NEWS OF THE WEEK.
THE chief political event of the week is the failure to reach a compromise on the Education Bill, the House of Lords on Wednesday, on the motion of Lord Lansdowne, insisting on its amendments. We have dealt at length else- where with the whole situation, and will only say here that it appears to be universally admitted that the rejection of the Bill was due to Mr. Balfour. There does not seem to have been any very strong objection to a compromise on the part of the Peers themselves ; but just as they were willing to be guided by Mr. Balfour's advice to accept the Trade Disputes Bill, so they proved willing to take his advice to reject the Education Bill, or, to be. more exact, to refuse to be satisfied with the very considerable amendments and concessions which the Government were prepared to make on their original measure. We desire to be absolutely fair to Mr.
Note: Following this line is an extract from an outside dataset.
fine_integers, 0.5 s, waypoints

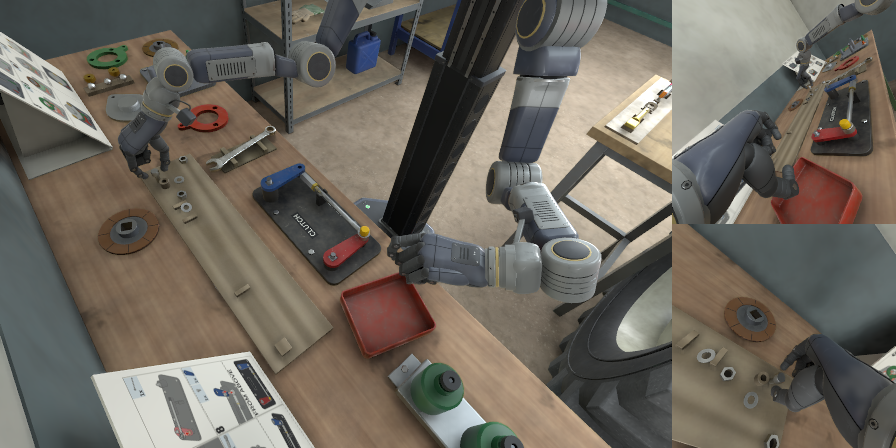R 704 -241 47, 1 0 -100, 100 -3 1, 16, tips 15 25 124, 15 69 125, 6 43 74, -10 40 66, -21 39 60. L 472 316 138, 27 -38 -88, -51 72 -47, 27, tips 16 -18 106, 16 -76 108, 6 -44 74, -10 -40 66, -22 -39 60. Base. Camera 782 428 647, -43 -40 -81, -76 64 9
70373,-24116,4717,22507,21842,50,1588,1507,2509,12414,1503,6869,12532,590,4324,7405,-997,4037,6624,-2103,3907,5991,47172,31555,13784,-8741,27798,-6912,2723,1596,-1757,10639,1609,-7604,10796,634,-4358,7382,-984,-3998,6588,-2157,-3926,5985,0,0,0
Balfour, who, We regret to record, is at the moment laid up with a severe attack of influenza; but we do not think that we are doing him an injustice when we say that the advice which he tendered to the Peers, and which they unhappily accepted, was given as Leader of the Opposition, and with a view to embarrass the Government and place them in a difficulty,
• rather than as the friend of the Church of England or of religious education in its widest and best sense, or, again, as a Conservative statesman anxious that the House of Lords should retain its position in the Constitution, and deserve the confidence of the country as a whole. In ordinary times and in ordinary circumstances the principle that it is the business of the Leader of the Opposition to support nothing, to oppose everything, and to embarrass and turn out the Government may work well enough. There are moments, however, when higher considerations should prevail, and in our opinion this was one of them.